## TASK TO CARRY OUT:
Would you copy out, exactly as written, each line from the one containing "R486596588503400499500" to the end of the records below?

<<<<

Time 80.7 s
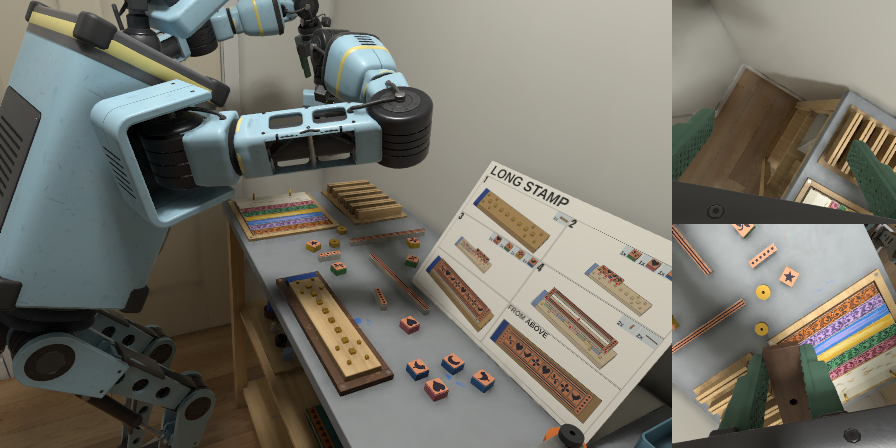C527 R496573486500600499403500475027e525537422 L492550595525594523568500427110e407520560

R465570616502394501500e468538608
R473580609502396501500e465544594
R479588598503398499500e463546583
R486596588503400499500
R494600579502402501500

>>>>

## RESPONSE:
R486596588503400499500
R494600579502402501500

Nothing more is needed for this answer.